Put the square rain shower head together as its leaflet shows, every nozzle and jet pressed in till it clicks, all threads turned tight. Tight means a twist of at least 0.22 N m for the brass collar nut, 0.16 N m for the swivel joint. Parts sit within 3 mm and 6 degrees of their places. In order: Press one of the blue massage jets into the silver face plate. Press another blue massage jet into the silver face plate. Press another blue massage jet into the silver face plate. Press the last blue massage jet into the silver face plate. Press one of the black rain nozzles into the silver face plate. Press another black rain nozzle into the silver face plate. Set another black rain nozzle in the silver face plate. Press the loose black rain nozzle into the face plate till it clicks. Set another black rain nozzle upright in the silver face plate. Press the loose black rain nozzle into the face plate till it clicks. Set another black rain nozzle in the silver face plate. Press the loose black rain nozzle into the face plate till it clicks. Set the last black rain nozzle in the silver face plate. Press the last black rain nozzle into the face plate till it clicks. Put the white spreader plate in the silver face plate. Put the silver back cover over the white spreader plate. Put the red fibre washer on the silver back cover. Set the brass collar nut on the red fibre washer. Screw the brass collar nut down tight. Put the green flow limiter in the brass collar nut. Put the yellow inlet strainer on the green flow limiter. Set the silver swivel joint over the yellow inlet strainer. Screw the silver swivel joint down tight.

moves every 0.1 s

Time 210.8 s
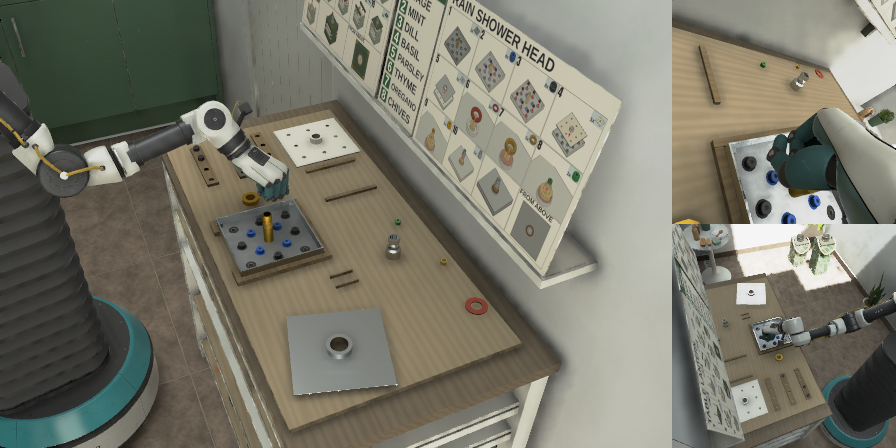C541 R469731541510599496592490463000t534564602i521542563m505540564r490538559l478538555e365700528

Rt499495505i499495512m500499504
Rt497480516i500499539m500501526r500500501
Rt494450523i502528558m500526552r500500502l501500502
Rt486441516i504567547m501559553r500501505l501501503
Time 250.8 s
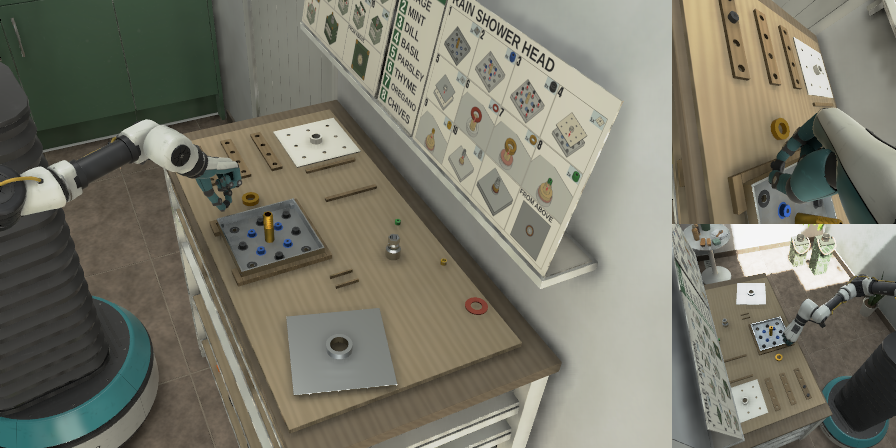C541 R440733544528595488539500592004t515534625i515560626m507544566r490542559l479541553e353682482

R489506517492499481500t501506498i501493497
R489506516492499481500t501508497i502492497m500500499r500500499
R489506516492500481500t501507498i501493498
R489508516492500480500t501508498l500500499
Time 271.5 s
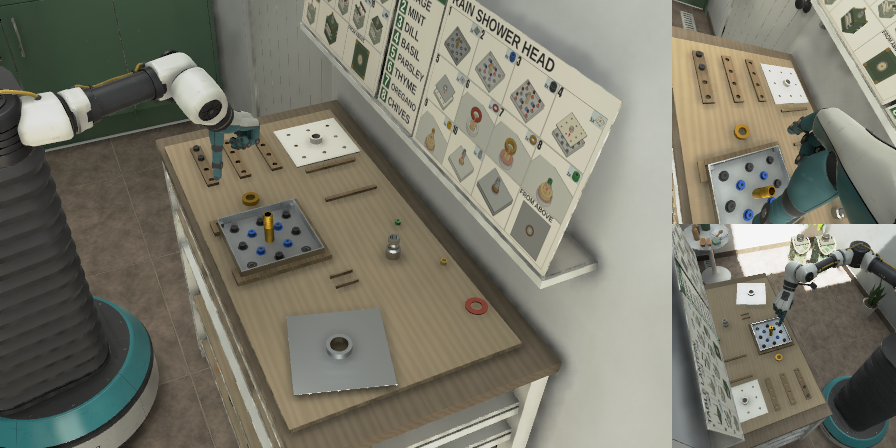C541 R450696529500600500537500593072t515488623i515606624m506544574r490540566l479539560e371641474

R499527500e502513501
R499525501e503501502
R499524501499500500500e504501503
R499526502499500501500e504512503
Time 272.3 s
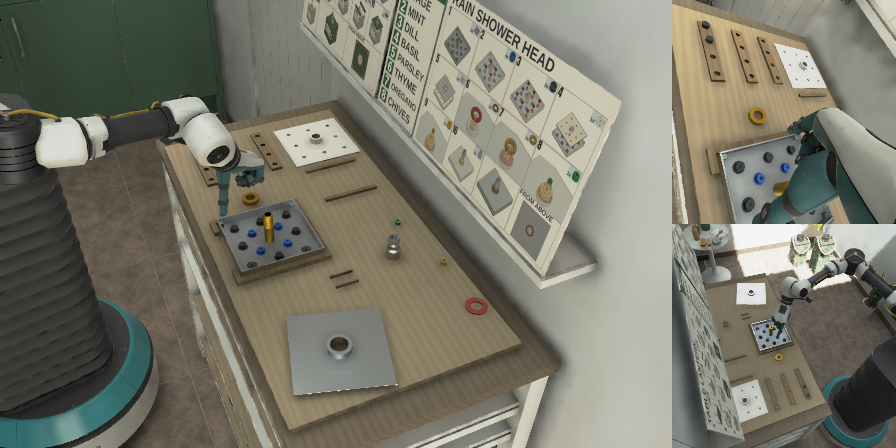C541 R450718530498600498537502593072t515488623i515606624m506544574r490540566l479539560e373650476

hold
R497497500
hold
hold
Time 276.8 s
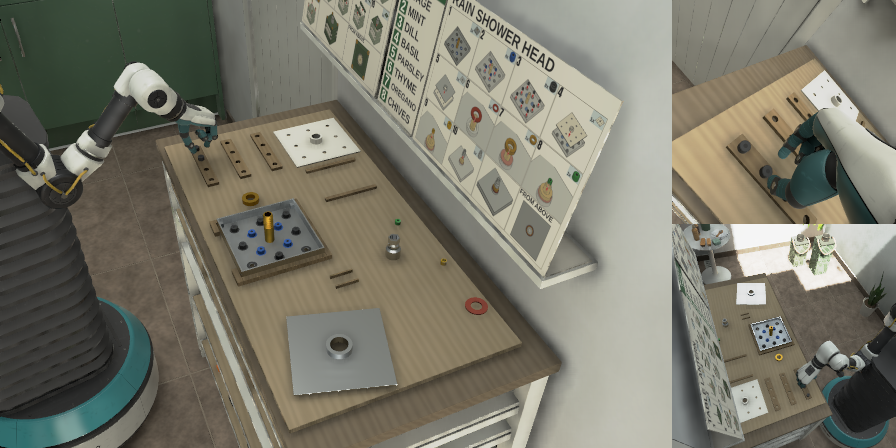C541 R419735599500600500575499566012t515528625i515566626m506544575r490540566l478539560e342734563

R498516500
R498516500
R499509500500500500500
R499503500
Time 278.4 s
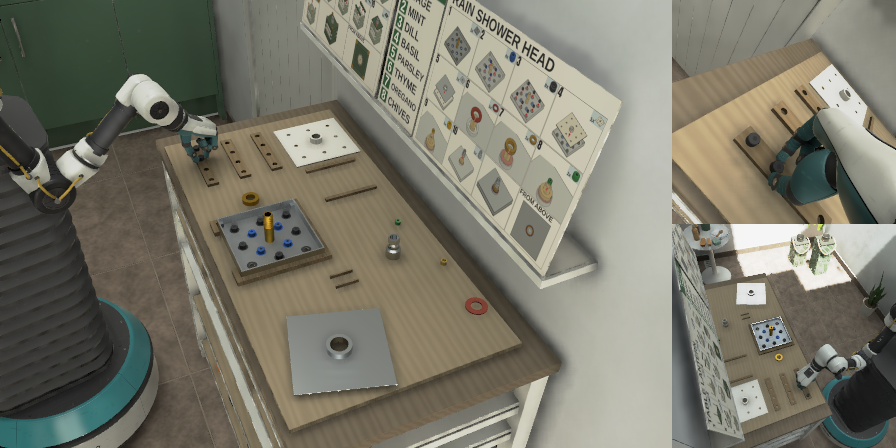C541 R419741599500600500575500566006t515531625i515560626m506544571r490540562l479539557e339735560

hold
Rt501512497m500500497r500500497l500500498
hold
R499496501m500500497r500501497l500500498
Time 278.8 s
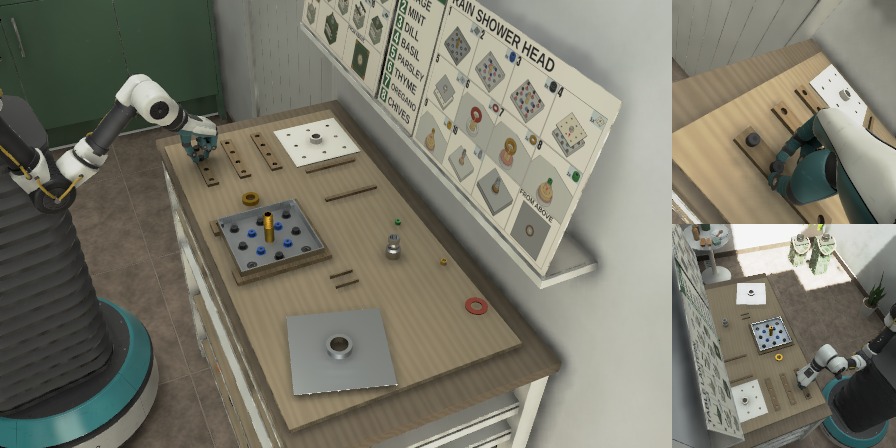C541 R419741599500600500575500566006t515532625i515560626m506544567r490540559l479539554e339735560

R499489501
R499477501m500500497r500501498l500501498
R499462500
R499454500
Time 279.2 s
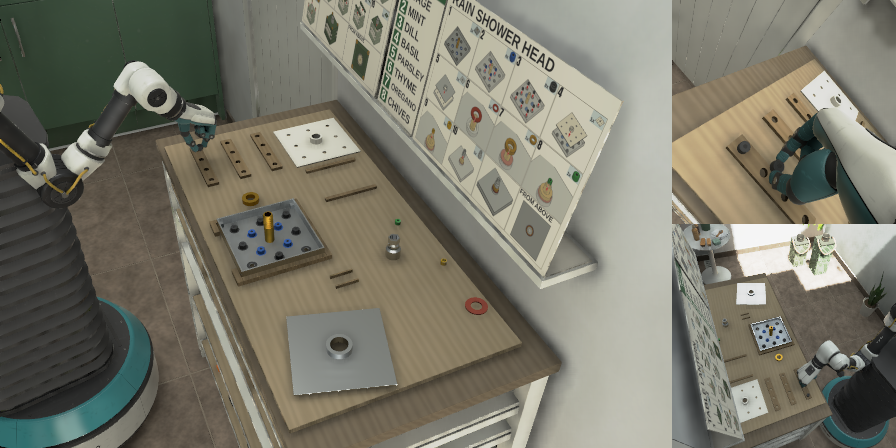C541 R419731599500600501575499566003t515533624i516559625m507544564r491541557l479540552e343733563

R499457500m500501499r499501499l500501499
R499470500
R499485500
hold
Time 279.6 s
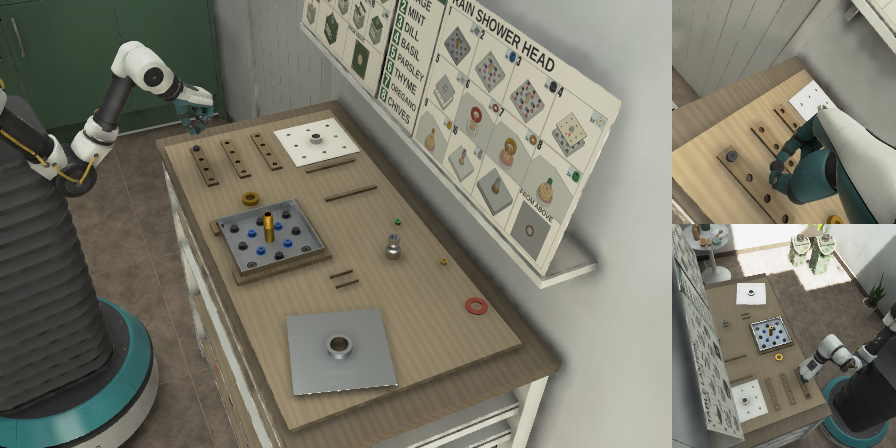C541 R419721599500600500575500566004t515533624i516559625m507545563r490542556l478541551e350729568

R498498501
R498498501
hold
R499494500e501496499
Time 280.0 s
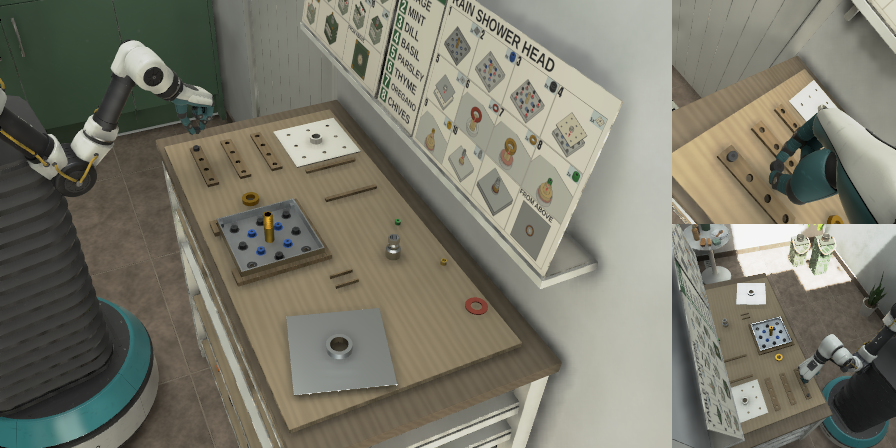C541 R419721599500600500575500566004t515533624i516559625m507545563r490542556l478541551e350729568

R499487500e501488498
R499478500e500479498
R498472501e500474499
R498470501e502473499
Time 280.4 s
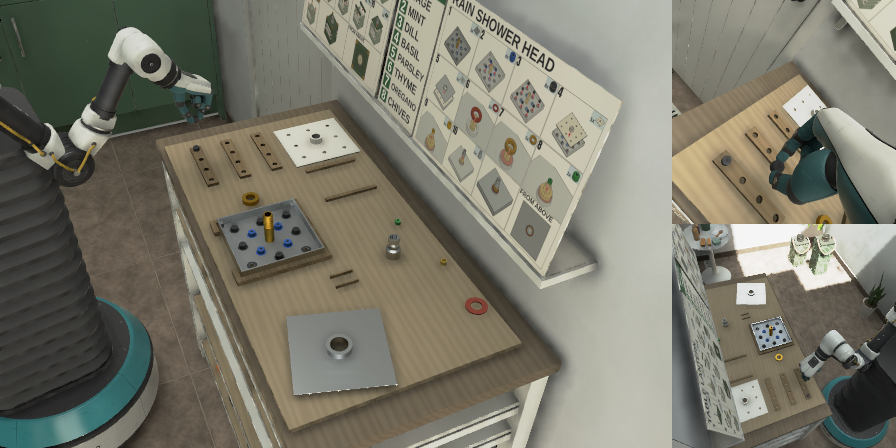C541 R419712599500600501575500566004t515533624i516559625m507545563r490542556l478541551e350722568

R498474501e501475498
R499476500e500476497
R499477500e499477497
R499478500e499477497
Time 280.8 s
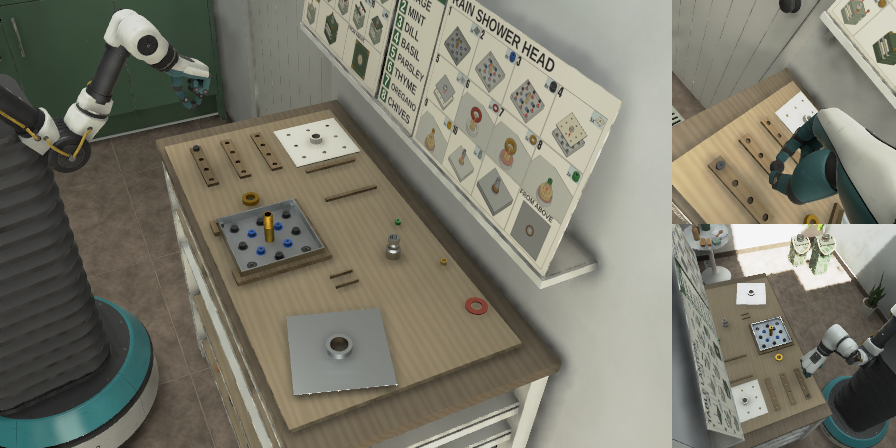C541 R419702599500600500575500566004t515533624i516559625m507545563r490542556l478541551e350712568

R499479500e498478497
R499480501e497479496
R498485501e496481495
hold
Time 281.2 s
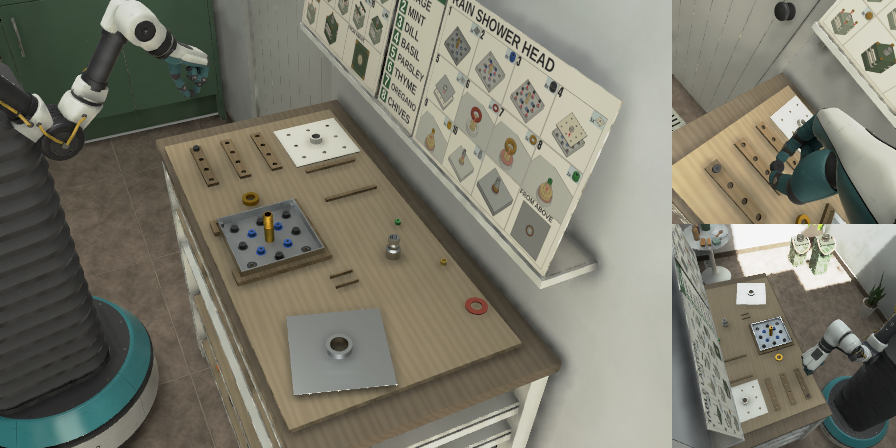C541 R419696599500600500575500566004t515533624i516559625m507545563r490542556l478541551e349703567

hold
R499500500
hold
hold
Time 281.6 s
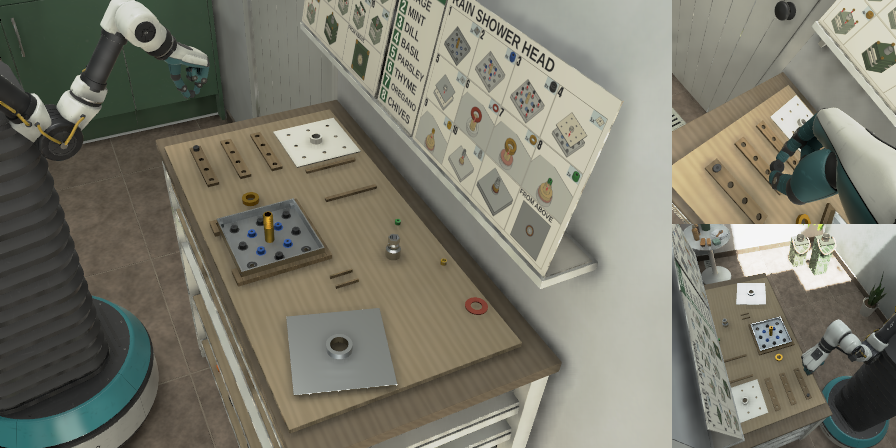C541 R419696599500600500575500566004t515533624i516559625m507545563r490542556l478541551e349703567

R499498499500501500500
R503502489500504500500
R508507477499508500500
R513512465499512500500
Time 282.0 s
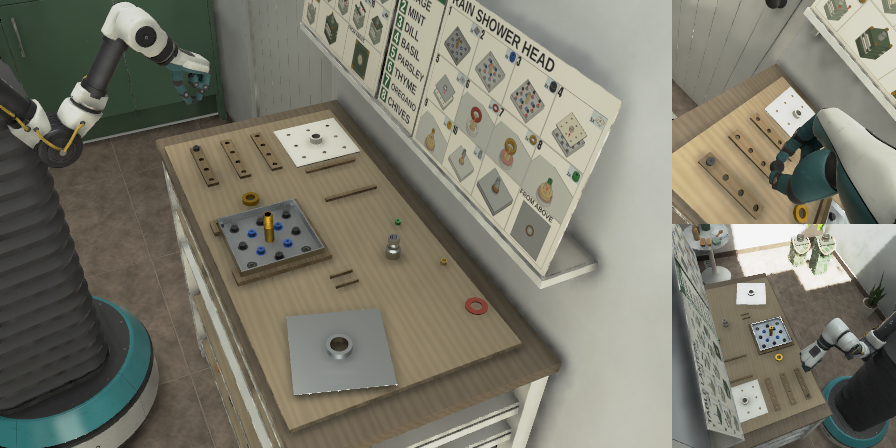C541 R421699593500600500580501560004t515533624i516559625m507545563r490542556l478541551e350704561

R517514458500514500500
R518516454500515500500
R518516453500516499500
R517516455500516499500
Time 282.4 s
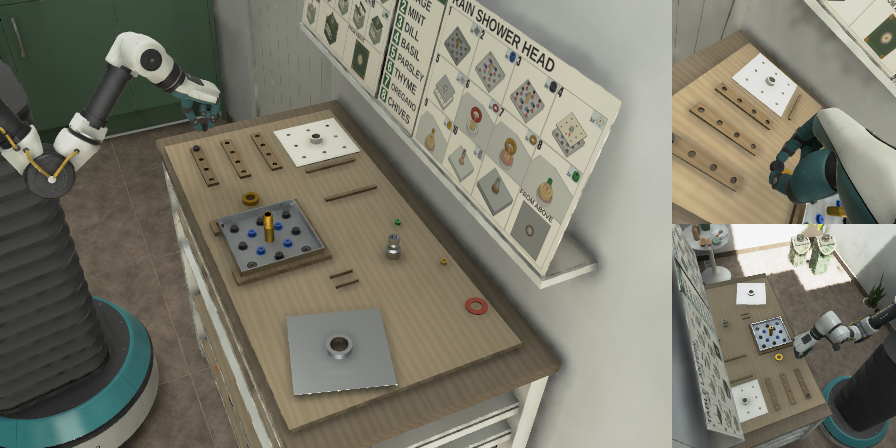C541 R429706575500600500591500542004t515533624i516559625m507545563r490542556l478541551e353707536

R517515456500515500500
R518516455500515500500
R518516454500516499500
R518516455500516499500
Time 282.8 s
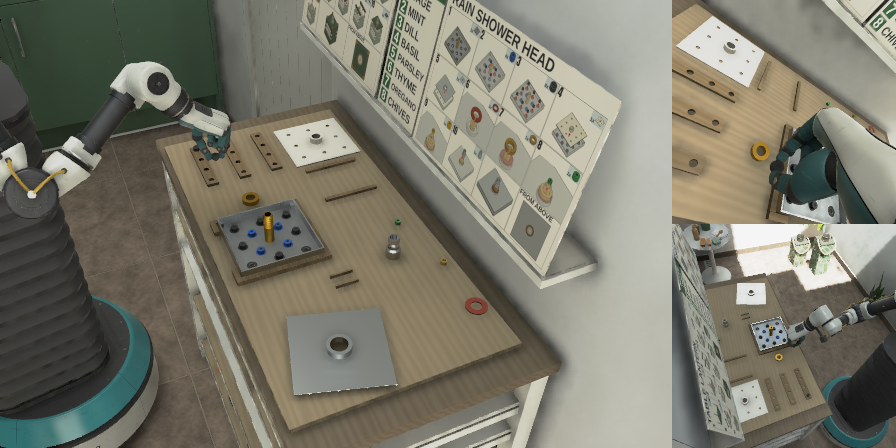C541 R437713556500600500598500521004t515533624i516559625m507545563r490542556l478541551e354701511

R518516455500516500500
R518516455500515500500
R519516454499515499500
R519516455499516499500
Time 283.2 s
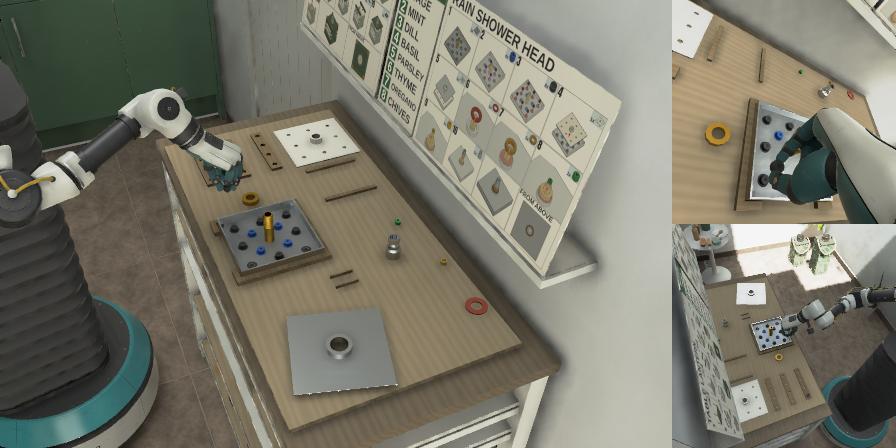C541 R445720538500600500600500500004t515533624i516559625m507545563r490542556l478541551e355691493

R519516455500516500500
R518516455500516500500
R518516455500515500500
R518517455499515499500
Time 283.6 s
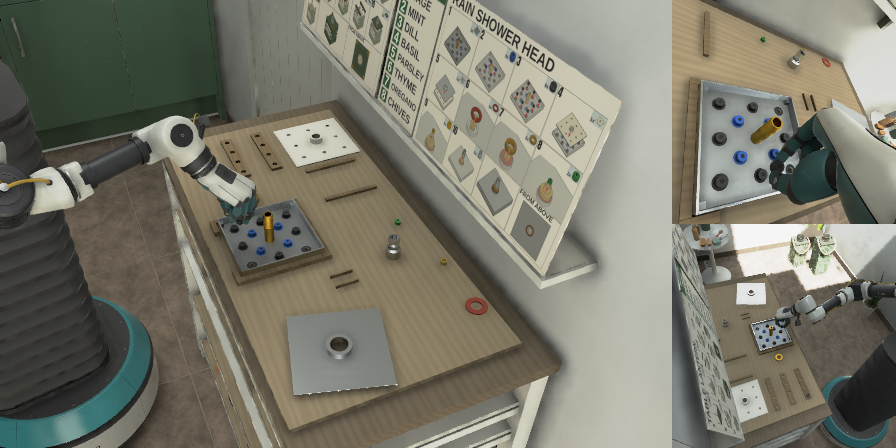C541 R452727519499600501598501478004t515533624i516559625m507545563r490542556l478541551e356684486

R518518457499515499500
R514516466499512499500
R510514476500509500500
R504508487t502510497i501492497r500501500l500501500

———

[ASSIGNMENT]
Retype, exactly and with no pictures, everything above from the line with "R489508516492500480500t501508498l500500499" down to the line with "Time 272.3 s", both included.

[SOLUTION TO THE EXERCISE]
R489508516492500480500t501508498l500500499
Time 271.5 s
C541 R450696529500600500537500593072t515488623i515606624m506544574r490540566l479539560e371641474

R499527500e502513501
R499525501e503501502
R499524501499500500500e504501503
R499526502499500501500e504512503
Time 272.3 s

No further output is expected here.